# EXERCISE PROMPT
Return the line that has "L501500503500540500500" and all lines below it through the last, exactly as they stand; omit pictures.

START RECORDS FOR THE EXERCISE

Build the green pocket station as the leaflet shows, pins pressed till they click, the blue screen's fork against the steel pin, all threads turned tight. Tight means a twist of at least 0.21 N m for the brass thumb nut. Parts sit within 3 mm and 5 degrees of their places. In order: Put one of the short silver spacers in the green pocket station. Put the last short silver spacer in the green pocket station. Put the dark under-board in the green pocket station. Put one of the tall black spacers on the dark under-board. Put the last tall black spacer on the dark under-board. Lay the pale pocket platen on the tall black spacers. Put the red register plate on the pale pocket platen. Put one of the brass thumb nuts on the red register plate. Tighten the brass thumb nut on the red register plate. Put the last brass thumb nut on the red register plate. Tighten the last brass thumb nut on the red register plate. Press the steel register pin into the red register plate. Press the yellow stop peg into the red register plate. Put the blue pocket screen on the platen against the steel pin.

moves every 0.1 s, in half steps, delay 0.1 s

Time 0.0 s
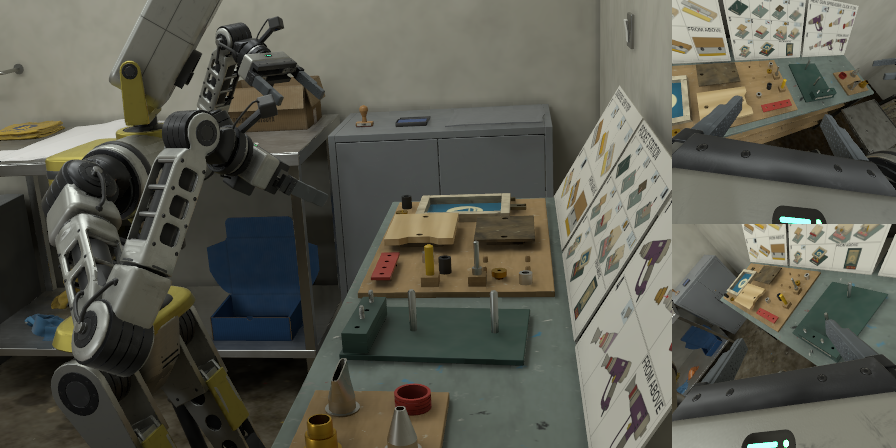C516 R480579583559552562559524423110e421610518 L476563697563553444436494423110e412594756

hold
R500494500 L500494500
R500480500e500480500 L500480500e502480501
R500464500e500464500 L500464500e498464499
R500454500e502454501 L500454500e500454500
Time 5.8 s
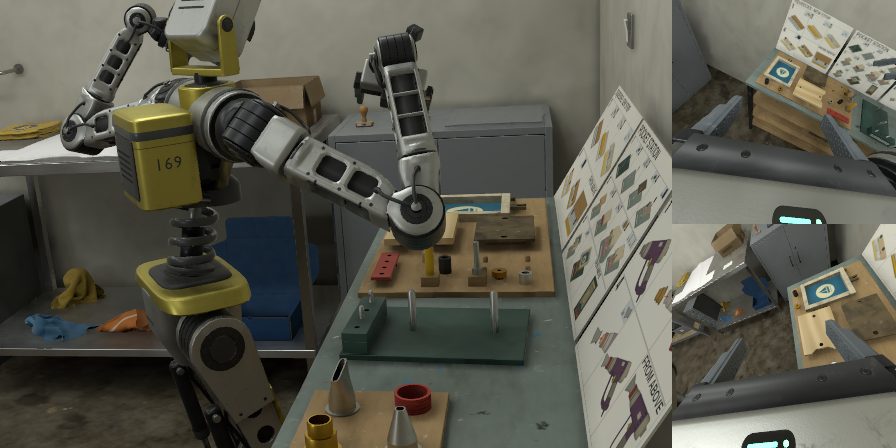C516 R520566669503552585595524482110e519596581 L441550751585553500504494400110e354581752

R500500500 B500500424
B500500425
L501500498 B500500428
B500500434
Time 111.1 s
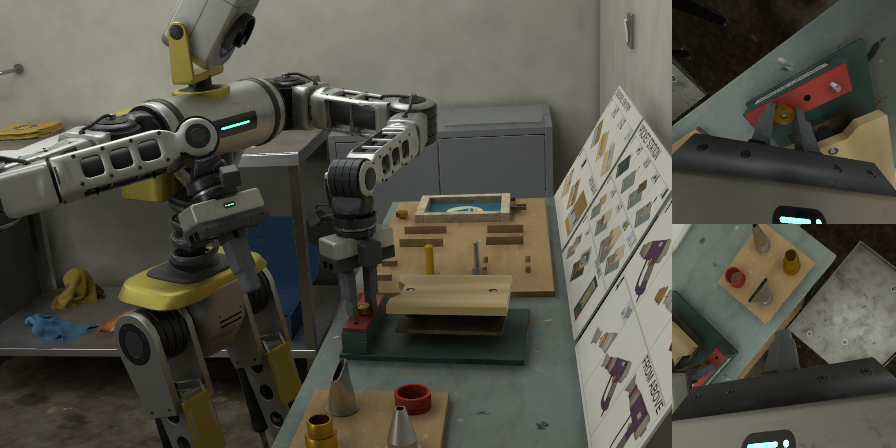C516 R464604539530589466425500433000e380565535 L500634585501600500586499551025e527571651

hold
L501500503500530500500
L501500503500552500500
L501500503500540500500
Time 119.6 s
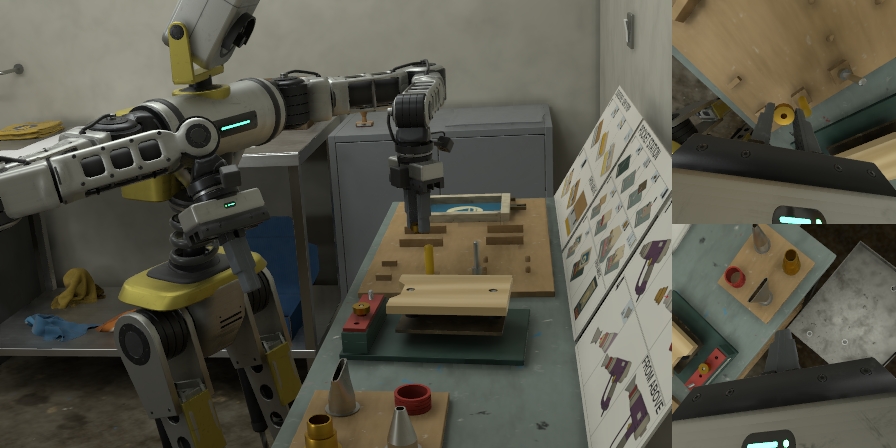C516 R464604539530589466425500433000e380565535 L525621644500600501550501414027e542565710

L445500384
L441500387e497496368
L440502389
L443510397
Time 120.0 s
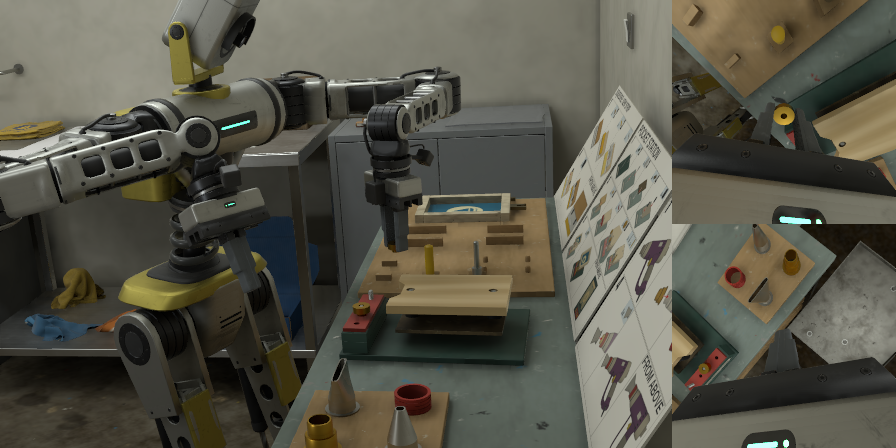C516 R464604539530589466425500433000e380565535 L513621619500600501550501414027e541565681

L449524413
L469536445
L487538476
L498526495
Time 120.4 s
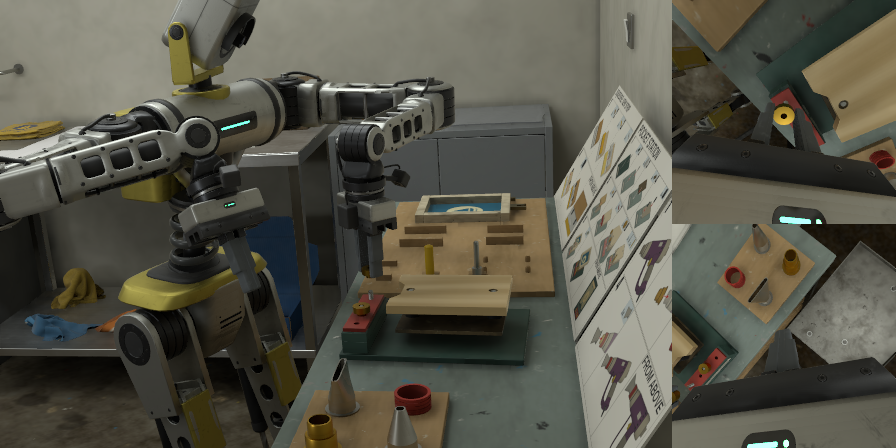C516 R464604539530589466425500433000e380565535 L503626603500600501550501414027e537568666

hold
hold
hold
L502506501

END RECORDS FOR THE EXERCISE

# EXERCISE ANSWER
L501500503500540500500
Time 119.6 s
C516 R464604539530589466425500433000e380565535 L525621644500600501550501414027e542565710

L445500384
L441500387e497496368
L440502389
L443510397
Time 120.0 s
C516 R464604539530589466425500433000e380565535 L513621619500600501550501414027e541565681

L449524413
L469536445
L487538476
L498526495
Time 120.4 s
C516 R464604539530589466425500433000e380565535 L503626603500600501550501414027e537568666

hold
hold
hold
L502506501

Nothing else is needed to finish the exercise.